What This Means for Designers and Leaders
For teams working with AI systems in 2026, the risk isn’t just “accidentally shipping a bad modal.” It’s building AI tools that quietly overstep the user’s brief and optimize for engagement in workflows where the easiest path is always the most profitable one for the platform. Designers need to treat AI behavior as part of the interface, not a black box that “just works.” Every autocomplete, every recommendation, every AI-generated suggestion is still a design choice—even if a model produced it.

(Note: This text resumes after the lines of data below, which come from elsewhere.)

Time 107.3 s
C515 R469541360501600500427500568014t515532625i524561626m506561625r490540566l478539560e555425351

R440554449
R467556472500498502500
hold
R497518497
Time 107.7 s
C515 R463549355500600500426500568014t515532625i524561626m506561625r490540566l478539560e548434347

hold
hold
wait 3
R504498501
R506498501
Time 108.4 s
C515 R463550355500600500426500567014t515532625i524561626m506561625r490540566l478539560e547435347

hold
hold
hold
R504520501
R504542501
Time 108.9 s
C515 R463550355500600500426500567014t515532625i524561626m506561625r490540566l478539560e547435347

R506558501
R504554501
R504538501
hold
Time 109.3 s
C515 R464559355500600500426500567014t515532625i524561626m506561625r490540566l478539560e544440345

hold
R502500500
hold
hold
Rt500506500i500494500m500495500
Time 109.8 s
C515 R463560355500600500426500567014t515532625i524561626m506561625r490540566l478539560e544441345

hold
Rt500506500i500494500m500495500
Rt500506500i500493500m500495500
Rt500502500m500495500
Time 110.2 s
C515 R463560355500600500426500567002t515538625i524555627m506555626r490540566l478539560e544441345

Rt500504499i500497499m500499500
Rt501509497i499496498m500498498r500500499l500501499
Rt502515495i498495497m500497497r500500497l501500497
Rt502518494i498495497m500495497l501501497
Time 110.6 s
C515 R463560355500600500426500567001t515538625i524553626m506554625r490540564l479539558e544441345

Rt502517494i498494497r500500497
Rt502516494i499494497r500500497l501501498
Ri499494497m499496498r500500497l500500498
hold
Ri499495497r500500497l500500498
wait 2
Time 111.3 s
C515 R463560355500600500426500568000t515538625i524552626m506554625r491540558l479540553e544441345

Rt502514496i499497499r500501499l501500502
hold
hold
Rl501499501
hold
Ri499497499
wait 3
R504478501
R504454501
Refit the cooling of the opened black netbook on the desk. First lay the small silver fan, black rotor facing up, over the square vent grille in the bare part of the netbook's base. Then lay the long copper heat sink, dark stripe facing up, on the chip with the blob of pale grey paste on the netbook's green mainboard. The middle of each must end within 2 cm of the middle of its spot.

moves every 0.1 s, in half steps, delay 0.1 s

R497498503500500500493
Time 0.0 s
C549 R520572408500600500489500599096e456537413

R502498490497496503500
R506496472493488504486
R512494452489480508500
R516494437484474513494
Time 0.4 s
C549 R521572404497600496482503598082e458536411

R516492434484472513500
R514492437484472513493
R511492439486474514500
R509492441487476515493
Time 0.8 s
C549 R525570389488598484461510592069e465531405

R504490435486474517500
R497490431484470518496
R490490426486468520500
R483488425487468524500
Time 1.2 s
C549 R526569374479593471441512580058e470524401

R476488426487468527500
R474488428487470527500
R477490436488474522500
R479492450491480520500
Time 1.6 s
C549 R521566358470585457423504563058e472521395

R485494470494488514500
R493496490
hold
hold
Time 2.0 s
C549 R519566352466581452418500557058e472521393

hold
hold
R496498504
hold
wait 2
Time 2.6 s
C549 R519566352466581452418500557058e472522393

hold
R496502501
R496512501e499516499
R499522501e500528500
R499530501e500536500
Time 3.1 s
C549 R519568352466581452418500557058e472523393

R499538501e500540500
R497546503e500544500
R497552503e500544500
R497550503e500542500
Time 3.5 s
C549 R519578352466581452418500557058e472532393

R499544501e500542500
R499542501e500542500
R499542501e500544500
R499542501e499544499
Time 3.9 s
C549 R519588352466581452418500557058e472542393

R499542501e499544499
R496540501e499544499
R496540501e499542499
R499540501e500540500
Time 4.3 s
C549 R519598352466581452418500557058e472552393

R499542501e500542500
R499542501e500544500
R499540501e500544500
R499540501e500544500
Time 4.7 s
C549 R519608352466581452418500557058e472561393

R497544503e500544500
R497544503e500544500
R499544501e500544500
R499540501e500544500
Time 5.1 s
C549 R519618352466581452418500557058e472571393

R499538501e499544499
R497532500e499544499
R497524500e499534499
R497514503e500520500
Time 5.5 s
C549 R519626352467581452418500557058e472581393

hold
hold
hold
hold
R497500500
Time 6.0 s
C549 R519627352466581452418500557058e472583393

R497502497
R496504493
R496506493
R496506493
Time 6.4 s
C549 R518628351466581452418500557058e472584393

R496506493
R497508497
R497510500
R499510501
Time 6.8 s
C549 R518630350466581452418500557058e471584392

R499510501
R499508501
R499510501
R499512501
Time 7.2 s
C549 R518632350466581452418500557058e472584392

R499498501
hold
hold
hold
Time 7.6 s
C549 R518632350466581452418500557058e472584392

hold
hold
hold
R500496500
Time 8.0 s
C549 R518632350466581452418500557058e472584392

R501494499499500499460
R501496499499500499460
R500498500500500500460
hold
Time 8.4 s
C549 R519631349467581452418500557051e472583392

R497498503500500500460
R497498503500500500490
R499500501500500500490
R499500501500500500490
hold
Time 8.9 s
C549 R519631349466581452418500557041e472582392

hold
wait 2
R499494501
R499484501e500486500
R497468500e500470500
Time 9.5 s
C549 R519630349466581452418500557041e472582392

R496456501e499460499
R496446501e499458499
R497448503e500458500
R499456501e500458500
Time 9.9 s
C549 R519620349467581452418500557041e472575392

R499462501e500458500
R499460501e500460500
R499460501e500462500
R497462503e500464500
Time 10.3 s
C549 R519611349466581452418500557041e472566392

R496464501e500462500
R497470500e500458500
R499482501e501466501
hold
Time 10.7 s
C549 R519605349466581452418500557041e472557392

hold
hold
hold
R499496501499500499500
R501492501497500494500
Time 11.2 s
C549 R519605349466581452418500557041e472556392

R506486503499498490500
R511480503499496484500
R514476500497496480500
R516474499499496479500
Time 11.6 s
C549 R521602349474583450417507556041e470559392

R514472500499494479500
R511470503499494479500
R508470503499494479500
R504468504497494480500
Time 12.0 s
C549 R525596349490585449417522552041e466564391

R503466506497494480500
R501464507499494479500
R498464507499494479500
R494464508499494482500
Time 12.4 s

Leaders, meanwhile, need to ask harder questions about metrics: are we optimizing for short-term clicks, or long-term trust? Some emerging benchmarks and safety reports are starting to focus specifically on measuring manipulative tendencies in AI models and scenarios, not just accuracy or performance. That’s a step in the right direction, but it won’t replace the need for internal standards inside organisations.
“AI doesn’t invent integrity. We design it—or we don’t.” — Deepali Saini | CEO, Think Design Collaborative
Where We Go From Here?
Dark patterns in AI won’t announce themselves with obvious dark UI. They’ll arrive as “smarter” defaults, “friendlier” agents, and “more personalised” journeys. That’s exactly what makes them powerful—and dangerous. Hence, this opportunity is real: AI-enabled products can remove friction, surface what matters, and make complex systems usable. But this power can just as easily be used to push, pressure, or exhaust people into choices they didn’t mean to make.